Однако дороги были непроходимы. Буря грозила усилиться, и было бы опасно пускаться по заснеженным степям и оврагам в поисках дома Ильи Петрова. Дмитрий даже еще не обедал. Поэтому он согласился вернуться в усадьбу, предварительно узнав адрес нового больного, которого он горячо желал тоже навестить.
– Отсюда до него верст четыре, сударь… – услужливо заметил Петр Федорович. – Только в хорошую погоду можно туда добраться без опасности. Я знаю, где находится изба Ильи. Там есть небольшой подъем… а со снегом дорога скользкая, можно упасть и скатиться до самого дна оврага.
Долгоруков ушел в неприятном расположении духа. Как он сделал в присутствии Ивана, теперь он достал из бумажника четыре купюры по 20 рублей и велел Петру положить их под подушку нищего.
– Это подарок, Тит Жерков… Купи, что тебе захочется… – произнес он взволнованным голосом.
– Спасибо, батюшка. У вас такое доброе сердце, что напоминаете вашу матушку, которая была нашим добрым ангелом, когда здесь жила. Но, по правде говоря, мне больше ничего не нужно, кроме милости Божьей за мои грехи, которые велики. Я дам Михайле Михайловне 20 рублей на покупку новой шубы, потому что она жалуется, что у нее нет никакой, носит мужнину, когда он ее не носит, а так только кутается в остатки шали. Дам также немного Захарычу на сапоги, которые ему нужны… Захарыч – это тот, кто составляет мне здесь компанию… Он так мне помогает… а зима пришла очень суровая… Его сапоги порваны и пропускают снег, так он говорит… Правда, что мне нужно? Ведь у меня все есть…
VI
На следующий день буря утихла, и снег стал мелким и редким. Митя был в лихорадочном состоянии, хотя и не жаловался на недомогание. Это было нервное возбуждение, вызванное сильными впечатлениями от посещения больных накануне. Он хотел отправиться в путь очень рано навестить третьего больного, некоего Илью Петрова, который жил в 4–5 верстах отсюда, как утверждал Петр Федорович. Но Мелания попросила его не уезжать без второго завтрака, тем более в утренний холод:
– Нет, господин граф, подождем хотя бы, пока снег прекратится. Вчерашнее напряжение было большим. И повторение сегодня того же может быть неблагоприятным для вашего здоровья.
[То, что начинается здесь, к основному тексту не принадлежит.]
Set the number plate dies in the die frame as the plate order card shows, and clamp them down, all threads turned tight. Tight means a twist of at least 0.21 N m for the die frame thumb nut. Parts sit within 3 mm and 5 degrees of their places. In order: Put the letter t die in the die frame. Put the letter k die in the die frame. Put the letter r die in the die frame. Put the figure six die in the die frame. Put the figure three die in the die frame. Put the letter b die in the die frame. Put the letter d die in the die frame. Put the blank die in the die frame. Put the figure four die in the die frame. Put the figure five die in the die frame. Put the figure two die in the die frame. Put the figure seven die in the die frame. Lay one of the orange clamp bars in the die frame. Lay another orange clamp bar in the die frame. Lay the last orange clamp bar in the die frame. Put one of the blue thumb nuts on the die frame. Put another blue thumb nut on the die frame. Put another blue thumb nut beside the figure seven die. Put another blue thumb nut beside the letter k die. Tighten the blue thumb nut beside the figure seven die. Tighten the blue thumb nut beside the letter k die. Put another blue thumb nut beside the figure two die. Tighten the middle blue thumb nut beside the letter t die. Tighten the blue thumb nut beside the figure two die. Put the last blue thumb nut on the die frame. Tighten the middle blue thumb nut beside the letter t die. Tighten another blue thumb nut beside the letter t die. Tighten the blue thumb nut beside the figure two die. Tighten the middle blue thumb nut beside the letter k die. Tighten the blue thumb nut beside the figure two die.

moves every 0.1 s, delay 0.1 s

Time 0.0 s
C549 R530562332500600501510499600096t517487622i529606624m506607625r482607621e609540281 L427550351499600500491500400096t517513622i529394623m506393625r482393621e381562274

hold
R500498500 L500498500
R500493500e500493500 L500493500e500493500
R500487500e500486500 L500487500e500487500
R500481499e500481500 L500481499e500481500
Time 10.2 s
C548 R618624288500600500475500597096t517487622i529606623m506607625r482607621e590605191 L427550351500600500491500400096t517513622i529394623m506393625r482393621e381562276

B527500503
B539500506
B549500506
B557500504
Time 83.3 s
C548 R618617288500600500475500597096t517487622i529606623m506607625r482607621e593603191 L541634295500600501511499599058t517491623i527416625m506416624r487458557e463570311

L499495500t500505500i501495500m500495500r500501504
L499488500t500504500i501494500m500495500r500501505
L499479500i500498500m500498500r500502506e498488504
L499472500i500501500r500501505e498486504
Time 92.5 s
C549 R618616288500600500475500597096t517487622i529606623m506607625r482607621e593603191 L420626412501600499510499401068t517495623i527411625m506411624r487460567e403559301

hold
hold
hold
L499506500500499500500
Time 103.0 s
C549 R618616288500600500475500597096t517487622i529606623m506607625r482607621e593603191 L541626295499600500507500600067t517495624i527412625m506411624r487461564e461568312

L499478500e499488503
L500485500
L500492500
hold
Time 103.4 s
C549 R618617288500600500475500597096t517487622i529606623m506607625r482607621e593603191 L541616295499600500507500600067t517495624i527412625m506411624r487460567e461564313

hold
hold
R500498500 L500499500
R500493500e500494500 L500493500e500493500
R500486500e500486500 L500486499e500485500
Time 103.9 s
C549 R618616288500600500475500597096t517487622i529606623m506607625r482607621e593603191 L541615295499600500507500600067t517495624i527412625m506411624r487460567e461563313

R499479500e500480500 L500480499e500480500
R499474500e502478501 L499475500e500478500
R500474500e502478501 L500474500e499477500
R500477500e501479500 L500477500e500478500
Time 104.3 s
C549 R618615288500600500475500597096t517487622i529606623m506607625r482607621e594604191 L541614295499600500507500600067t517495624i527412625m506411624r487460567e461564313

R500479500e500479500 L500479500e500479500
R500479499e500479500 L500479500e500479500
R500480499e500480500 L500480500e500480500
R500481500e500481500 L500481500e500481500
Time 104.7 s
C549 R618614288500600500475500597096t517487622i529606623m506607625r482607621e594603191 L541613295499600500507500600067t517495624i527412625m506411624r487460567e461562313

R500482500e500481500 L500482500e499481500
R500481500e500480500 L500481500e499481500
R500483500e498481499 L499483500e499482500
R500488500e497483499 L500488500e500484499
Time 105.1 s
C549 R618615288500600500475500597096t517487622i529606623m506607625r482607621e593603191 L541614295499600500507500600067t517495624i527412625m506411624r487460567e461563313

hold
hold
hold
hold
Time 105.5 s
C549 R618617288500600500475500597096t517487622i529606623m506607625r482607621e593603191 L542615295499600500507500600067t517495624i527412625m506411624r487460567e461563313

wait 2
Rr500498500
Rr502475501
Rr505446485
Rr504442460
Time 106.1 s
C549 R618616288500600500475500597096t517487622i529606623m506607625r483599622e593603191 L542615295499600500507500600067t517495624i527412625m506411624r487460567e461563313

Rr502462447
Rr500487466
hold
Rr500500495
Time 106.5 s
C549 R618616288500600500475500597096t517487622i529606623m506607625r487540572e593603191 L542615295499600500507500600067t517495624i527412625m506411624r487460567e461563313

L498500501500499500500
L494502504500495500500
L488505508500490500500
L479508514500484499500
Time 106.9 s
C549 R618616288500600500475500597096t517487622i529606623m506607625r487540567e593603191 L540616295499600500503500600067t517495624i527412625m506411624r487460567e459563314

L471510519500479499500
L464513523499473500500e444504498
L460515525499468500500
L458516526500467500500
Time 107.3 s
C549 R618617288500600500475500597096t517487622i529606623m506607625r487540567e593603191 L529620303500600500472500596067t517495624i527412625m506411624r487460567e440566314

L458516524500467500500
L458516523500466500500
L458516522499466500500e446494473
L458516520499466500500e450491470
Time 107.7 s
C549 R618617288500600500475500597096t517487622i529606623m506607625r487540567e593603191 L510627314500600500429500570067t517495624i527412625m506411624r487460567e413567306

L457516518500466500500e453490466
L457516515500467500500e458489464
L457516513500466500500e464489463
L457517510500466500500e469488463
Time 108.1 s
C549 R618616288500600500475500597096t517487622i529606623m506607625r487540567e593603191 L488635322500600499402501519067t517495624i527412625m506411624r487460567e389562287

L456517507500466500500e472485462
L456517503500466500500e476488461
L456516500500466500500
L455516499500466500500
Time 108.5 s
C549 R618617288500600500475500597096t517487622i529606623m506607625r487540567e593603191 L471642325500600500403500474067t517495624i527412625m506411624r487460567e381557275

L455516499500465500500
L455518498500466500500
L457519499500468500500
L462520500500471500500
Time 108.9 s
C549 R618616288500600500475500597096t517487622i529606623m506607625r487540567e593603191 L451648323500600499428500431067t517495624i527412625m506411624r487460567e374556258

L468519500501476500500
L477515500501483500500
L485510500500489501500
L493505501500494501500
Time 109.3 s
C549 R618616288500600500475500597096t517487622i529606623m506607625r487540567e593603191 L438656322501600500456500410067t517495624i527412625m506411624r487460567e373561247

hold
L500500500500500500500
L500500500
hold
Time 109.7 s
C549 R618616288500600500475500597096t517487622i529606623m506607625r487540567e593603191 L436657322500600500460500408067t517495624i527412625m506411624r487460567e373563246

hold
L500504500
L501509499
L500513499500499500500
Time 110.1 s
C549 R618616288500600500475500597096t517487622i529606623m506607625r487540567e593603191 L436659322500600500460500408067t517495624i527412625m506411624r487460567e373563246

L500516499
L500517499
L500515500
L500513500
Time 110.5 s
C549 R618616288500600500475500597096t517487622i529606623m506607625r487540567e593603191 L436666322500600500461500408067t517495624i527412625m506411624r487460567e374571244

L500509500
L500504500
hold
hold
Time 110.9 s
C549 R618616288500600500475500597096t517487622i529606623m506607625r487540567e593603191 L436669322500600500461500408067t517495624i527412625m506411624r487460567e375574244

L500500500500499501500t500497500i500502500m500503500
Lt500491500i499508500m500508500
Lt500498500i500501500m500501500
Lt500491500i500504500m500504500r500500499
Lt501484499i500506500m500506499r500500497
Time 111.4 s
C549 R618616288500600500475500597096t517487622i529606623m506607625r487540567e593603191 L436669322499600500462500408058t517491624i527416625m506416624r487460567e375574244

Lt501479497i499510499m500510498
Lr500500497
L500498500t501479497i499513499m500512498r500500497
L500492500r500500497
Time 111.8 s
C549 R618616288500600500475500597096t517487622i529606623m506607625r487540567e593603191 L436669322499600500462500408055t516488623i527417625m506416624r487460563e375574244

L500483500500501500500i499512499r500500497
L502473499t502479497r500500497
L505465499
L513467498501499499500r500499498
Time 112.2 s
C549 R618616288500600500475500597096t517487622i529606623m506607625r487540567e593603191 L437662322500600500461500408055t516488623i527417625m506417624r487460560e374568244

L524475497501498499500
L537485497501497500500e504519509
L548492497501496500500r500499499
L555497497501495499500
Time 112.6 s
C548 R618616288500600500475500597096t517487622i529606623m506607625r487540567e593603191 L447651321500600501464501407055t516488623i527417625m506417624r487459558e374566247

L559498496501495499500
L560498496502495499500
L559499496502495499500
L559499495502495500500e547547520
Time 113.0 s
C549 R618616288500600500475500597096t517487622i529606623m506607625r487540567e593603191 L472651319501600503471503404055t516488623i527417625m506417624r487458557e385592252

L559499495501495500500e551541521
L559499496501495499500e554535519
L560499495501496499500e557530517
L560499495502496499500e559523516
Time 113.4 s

– Но мне сегодня так хорошо… Я спал всю ночь, совершенно ничего не почувствовал… – возразил он, словно оправдываясь, неосознанно подчиняясь очаровательной сиделке, на которую по-прежнему не обращал внимания.
– Позавтракаете пораньше, сударь, и отправитесь потом.
– Знаешь, Мелания?… – произнес он с такой интимностью и нежностью в голосе, что удивил девушку, непривычную к такому обращению. – Меня так впечатлила нищета, в которой живет тот нищий Тит, что я немного размышлял о Боге во время обратной поездки вчера… и вечером горячо молился, прося милости для него, как когда-то учила меня мать молиться за несчастных. И самое удивительное, что он считает себя счастливым! Как может быть счастлив человек, который слеп, полностью парализован, нищ?! Этого я не понимаю…
– Бог наделил его своими добродетелями, граф Дмитрий!.. И его страдания были смягчены дарами Веры и Надежды, которые привлекли Смирение и Терпение, в то время как Милосердие других помогло в его нуждах, ради любви к Богу. Когда мы страдаем, поддерживаемые доброй волей Смирения, наши боли становятся менее острыми.
– Но он утверждает, что у него есть всё, Мелания, когда у него нет ничего, совсем ничего, и что ему ничего не нужно. Восемьдесят рублей, которые я ему дал, он разделил, чтобы помочь нуждающимся друзьям. Мне даже стало стыдно, что я дал так мало, я, владелец этих огромных земель. Однако он нищий, несчастный, которого милосердие добрых сердец спасает от голодной смерти, холода и нечистот…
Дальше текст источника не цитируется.